I'm not interested in just-so opinions, I'm interested in serious arguments.

Aquatic Ape (non)Theory: Comments on a Recent Guest Lecture
by
Cameron M. Smith
PhD, Department of Archaeology
"If you were among the unfortunate crowd who spent a good amount of
time listening to visiting lecturer Elaine Morgan recently,
regarding the 'Aquatic Ape Theory', be advised of the following
points.
1. Aquatic Ape Theory has been scientifically reviewed, and, despite
what was presented at this lecture, it has been found to be severely
wanting. AAT is not a 'credible alternative theory'; it is what is
known as a post-hoc accommodative argument. Strictly speaking AAT does
not really have a coherent body of theory, only a few disassociated
(non)explanations for a few biological characteristics of the genus
Homo. People should be aware that AAT is NOT 'mainstream' or 'a viable
alternative' as claimed at the lecture.

2. AAT is poorly regarded because it is a poor explanatory device. It
is poorly regarded because it has been examined and found to be
invalid. It is not poorly regarded because of some scientific cover-up
or paranoia. It is not poorly regarded because scientists cannot
accept change. Scientific knowledge does change, all the time, and it
has been pointed out that science is the worst place to try to hide
anything because fraud will be exposed through experiment.

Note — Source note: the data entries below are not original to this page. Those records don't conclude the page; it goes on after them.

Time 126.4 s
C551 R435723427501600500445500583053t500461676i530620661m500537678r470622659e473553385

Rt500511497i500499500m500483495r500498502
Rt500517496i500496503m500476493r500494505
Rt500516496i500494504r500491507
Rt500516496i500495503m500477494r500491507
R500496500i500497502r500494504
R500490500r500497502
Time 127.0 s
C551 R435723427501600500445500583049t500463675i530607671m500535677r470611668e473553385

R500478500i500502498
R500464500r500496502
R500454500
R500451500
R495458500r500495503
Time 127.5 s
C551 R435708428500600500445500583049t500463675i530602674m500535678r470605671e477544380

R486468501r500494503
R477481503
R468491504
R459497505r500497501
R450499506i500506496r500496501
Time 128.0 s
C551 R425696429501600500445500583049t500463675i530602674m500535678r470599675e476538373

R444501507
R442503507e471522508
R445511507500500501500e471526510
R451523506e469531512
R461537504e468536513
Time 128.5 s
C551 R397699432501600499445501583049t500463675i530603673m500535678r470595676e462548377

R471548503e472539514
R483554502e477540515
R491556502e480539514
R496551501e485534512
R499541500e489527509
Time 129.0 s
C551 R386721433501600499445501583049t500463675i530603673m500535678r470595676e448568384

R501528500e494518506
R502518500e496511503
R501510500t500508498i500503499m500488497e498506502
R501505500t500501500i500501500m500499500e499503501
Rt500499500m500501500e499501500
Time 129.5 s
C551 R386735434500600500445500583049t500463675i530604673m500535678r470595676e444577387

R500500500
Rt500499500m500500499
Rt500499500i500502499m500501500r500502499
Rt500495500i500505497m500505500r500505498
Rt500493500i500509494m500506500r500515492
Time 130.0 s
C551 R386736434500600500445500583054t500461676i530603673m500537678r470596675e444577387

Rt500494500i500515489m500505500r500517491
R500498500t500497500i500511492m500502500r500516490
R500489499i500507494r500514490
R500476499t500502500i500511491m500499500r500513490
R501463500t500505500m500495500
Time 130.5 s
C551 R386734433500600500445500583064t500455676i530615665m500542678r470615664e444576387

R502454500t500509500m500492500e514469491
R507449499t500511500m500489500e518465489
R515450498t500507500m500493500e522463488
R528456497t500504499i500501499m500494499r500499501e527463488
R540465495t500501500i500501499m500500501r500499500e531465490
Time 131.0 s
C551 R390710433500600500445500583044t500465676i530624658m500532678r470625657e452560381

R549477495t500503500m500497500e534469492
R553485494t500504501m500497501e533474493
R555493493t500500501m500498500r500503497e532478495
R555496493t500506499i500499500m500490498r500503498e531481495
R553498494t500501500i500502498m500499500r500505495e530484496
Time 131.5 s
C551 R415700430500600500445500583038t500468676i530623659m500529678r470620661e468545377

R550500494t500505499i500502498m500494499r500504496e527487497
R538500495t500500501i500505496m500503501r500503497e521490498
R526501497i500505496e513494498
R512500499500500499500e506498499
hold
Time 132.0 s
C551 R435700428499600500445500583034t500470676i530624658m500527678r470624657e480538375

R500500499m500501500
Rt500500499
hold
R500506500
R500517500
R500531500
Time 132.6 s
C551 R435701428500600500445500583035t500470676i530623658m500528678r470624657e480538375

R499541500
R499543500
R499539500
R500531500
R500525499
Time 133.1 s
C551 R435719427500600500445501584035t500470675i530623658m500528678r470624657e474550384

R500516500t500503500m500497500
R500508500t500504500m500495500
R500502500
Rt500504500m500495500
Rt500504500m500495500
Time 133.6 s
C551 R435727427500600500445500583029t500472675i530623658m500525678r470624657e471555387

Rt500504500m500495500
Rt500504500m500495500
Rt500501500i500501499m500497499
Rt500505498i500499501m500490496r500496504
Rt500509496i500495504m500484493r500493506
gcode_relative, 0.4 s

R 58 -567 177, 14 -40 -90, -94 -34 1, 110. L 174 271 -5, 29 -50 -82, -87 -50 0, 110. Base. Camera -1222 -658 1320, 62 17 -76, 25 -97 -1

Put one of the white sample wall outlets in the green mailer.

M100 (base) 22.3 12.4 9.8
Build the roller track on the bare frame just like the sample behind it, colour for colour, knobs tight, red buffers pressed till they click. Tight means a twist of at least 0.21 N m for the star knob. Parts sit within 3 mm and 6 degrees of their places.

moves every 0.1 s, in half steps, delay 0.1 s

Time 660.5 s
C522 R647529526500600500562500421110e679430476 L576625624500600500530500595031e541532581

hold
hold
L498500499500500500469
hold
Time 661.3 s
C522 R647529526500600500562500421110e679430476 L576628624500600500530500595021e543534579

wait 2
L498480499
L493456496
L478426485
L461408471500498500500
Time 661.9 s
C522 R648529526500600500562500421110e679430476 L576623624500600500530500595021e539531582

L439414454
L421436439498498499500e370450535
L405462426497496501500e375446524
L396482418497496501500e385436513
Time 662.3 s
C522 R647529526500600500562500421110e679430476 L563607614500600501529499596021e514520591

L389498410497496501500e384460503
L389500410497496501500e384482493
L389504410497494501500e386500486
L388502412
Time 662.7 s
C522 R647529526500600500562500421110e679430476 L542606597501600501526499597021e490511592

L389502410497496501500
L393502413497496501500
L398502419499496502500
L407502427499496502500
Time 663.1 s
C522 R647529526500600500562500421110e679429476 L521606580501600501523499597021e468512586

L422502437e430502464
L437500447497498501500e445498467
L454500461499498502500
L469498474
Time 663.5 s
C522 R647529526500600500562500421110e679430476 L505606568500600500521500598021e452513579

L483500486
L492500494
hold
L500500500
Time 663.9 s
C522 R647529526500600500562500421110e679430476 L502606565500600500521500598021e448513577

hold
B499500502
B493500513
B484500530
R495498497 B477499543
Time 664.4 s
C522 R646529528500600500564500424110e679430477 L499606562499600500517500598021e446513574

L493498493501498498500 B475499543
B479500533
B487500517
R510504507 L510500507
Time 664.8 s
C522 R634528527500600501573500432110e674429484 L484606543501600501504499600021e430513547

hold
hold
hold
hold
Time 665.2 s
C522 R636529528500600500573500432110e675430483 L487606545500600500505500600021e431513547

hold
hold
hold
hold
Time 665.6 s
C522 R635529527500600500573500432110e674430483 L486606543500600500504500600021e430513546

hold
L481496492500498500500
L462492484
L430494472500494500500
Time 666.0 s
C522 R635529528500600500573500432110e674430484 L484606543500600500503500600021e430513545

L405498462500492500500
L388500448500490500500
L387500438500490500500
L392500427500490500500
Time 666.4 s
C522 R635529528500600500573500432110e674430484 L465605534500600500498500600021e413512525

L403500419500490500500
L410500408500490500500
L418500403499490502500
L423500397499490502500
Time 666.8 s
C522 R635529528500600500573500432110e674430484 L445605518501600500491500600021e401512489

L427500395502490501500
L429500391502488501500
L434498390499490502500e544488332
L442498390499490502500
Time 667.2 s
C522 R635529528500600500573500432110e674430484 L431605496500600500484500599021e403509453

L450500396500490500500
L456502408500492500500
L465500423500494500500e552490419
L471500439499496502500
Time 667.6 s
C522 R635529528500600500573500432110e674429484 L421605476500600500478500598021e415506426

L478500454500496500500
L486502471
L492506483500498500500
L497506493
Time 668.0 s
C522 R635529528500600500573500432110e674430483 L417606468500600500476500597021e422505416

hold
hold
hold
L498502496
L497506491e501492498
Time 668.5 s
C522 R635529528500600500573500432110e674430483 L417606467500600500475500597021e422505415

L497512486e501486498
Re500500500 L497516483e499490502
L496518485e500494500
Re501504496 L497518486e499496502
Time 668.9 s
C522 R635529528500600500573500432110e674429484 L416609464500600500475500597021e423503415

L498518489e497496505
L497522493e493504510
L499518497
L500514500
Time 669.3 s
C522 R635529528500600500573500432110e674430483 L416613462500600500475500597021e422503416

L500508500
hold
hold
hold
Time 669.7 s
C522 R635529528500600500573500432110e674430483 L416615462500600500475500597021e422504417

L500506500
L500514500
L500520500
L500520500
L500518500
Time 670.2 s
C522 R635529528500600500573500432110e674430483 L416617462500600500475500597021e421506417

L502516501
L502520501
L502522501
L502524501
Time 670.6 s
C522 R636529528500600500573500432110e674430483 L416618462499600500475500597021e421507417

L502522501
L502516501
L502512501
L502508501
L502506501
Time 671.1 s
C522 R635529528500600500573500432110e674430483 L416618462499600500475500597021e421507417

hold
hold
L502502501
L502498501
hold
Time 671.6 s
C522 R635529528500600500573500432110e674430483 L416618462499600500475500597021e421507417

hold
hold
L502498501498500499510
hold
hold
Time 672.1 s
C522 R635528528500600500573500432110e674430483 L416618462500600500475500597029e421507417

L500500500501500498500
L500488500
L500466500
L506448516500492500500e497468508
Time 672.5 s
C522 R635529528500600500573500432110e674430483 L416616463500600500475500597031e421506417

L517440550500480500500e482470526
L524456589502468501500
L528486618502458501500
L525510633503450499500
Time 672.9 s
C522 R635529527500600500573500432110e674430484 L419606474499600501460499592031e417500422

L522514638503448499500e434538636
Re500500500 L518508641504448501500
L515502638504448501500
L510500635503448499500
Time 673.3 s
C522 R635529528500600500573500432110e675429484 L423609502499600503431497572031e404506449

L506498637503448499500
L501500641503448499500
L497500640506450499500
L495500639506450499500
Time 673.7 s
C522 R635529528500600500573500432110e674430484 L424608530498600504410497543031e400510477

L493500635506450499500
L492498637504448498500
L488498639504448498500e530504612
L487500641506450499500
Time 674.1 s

AAT is
simply a theory that has been evaluated (and ditched) by most serious
anthropologists.

3. The presentation on 14 October is an embarrassment to Simon Fraser
University, and the sponsoring hosts. How this pop/crypto/science
'theory' was given equal billing with real research efforts is beyond
me. The fact that the 'theory' was included in a series of lectures
dealing with darwinian processes (The Institute of Humanities' 'Old
Minds and Bodies in New Worlds: A Darwinian Perspective on Our Past,
Present and Future' lectures) is a travesty, as AAT crumbles when
examined for internal darwinian logic. Unfortunately, having the
speaker lecture on AAT was akin to having SFU sponsor Erich von
Daniken to speak about spaceship depictions in Maya tombs.
Here's a point to consider when evaluating AAT. I did not learn this
point from some academic overlord with an anti-AAT agenda; I learned
it while trying to avoid becoming crocodile food in Africa. When I
spent several months with a team at Lake Turkana, Kenya, investigating
some of the most important early hominid sites in the world, one of
our overriding concerns -- while swimming, bathing, or catching fish
with a net -- was to watch out for crocodiles in the shallows. A croc
can be on you, crush your legs in its jaws, and drag you under to
drown before you have time to screech for help.
The fact that crocodiles co-existed in time and space with early
hominids is a colossal blow to AAT, which does not explain what
advantages early humans would have gained by spending time in
crocodile-populated waters; an environment where they could not make
fires, throw stones or sticks, use other tools, or have any hope
whatever of escaping the most common predator. A troop of early
hominids wading in a lakeshore or swampy forest would best be
described as a crocodile banquet. The cute, feel-good images of babies
swimming freely in a pool, shown in the AAT video, have nothing to do
with the real situation of predator avoidance in Africa. Ask the
Dasenich or Turkana people who live around Lake Turkana: only visiting
maniacs swim in that lake.
There's much else to say, but I have a 650-word limit. Please keep in
mind, the 'savanna hypothesis' has indeed been largely abandoned, but
that does NOT validate AAT a priori. Neither is AAT validated because
of the common sentiment that 'it is someone's opinion, and everyone is
entitled to an opinion'. Opinion is not the same thing as scientific
theory.
The damage of this lecture was to those who came to the lecture
expecting, and possibly believing, that AAT was a viable body of
theory. It is not, and it does not deserve that label."
Cheers,
Cameron M. Smith



Bramble and Lieberman (2004), in a much-discussed review article in Nature,
cite a number of derived Homo features they claim to be adaptations for more
efficient endurance running in arid, open habitats.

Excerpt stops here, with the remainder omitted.